From Spiegelberg, Greg
Subject Re: Trying to create multi db query in one large querie
Date
Msg-id 387C22290D3FD71195D300508BF7DB5238AFB6@colmail01.cranel.local
Whole thread Raw
Responses Re: Trying to create multi db query in one large querie
List pgsql-performance
Hello,

My experience with dblink() is that each dblink() is executed serially, in
part I would guess, due to the plan for the query.  To have each query run
in parallel you would need to execute both dblink()'s simultaneously saving
each result into a table.  I'm not sure if the same table could be
specified.  Would depend on the constaint's I suppose.

#!/bin/sh
# Query 1
psql -d mydb -c "select * into mytable from dblink('db1','select * from
customer_data where timestamp between timestamp \'01-01-2004\' and timestamp
\'06-30-2004\'') as t1(c1 int, c2 text, ...);" & PID1=$!
# Query 2
psql -d mydb -c "select * into mytable from dblink('db2','select * from
customer_data where timestamp between timestamp \'01-07-2004\' and timestamp
\'12-31-2004\'') as t2(c1 int, c2 text, ...);" & PID2=$!
# wait
wait $PID1
wait $PID2
# Do more on mydb.mytable
...

Something like that so no guaranties.  I do remember testing with this a
while back and it is useful for JOIN's.

Greg


-----Original Message-----
From: Hasnul Fadhly bin Hasan
To: pgsql-performance@postgresql.org
Sent: 12/13/04 8:44 PM
Subject: [PERFORM] Trying to create multi db query in one large queries

Hi,

I am not sure if this is the place to ask this question, but since the
question is trying to improve the performance.. i guess i am not that
far off.

My question is if there is a query design that would query multiple
server simultaneously.. would that improve the performance?

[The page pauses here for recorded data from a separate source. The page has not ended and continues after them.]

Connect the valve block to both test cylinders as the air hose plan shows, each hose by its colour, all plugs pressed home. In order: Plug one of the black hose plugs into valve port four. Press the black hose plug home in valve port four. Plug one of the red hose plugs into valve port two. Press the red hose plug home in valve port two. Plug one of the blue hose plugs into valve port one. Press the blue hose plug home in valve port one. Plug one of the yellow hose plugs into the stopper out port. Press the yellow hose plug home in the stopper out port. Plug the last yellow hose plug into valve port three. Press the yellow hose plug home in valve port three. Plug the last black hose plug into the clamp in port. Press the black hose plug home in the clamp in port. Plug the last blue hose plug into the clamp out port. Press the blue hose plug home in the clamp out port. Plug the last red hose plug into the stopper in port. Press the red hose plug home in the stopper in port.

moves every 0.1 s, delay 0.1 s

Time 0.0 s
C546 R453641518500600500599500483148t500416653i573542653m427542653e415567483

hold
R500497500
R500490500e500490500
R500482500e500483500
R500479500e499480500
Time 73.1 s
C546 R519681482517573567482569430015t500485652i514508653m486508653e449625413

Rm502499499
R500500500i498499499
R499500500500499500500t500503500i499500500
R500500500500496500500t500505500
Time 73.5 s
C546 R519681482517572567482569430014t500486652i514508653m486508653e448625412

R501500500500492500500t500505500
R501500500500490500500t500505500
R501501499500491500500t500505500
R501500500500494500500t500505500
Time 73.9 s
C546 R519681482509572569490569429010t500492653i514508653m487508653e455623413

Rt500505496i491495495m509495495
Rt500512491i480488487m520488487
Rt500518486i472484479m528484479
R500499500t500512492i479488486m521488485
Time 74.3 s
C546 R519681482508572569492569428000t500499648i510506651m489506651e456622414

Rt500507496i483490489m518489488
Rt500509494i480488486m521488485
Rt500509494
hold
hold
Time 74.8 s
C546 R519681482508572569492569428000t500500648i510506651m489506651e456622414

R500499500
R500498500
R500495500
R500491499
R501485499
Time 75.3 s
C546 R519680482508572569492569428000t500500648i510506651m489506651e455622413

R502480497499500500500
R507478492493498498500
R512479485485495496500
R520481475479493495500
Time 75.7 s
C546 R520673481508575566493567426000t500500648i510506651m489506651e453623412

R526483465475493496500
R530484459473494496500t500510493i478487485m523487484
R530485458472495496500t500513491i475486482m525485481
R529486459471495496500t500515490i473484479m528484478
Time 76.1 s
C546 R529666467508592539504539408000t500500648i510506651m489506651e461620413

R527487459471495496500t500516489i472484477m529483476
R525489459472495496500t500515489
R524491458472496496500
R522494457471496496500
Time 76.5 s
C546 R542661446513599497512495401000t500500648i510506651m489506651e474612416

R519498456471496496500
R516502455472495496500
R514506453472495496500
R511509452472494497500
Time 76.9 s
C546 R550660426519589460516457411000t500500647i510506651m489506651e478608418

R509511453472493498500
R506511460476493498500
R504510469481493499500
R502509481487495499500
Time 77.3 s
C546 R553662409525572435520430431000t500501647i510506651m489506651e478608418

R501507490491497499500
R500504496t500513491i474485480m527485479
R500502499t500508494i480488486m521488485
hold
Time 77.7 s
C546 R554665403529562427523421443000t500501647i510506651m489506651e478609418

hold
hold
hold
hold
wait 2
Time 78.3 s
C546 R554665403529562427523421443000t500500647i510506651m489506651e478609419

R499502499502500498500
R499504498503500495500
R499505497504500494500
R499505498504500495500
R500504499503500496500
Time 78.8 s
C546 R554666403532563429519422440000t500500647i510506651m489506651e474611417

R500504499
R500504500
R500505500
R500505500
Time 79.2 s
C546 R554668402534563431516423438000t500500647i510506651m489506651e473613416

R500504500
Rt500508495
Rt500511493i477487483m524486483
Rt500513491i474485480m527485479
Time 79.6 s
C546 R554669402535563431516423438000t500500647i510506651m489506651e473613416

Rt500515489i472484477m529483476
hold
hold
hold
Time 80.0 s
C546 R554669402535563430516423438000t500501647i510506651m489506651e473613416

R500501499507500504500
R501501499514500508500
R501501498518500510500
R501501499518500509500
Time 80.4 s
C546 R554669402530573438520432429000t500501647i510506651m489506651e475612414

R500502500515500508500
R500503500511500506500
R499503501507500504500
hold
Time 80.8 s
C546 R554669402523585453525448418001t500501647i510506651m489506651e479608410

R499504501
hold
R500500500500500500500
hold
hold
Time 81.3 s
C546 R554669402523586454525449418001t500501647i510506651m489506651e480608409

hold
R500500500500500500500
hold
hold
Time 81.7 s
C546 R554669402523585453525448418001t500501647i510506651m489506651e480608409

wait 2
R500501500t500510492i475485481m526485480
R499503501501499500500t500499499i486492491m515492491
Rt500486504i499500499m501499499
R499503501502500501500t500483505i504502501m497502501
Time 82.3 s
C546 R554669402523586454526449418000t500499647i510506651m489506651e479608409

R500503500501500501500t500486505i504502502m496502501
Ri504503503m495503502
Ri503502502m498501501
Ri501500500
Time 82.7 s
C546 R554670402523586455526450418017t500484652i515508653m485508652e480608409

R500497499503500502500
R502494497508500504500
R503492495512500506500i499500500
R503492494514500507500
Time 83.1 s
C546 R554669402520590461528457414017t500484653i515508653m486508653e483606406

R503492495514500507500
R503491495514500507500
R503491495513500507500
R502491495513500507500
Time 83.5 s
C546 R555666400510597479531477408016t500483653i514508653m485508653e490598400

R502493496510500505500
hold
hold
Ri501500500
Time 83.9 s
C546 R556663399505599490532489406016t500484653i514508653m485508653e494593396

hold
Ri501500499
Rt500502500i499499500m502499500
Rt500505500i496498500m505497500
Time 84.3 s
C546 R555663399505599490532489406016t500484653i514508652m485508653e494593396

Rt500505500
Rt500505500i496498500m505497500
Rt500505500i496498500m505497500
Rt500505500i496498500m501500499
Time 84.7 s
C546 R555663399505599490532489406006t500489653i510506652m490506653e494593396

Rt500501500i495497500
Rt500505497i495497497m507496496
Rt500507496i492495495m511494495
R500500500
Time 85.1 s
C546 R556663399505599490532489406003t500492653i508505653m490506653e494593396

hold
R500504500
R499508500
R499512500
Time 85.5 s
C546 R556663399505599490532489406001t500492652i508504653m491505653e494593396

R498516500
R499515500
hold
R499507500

To make it clear.. let's say we have 3 db servers.  1 server is just
designed to take the queries while the other 2 server is the ones that
actually
holds the data.  let's say we have a query of 'select * from
customer_data' and we change it to
select * from
(
dblink('db1','select * from customer_data where timestamp between
timestamp \'01-01-2004\' and timestamp \'06-30-2004\'')
union
dblink('db2','select * from customer_data where timestamp between
timestamp \'01-07-2004\' and timestamp \'12-31-2004\'')
)

Would the subquery above be done simultaneously by postgres before doing

the end query? or would it just execute one at a time?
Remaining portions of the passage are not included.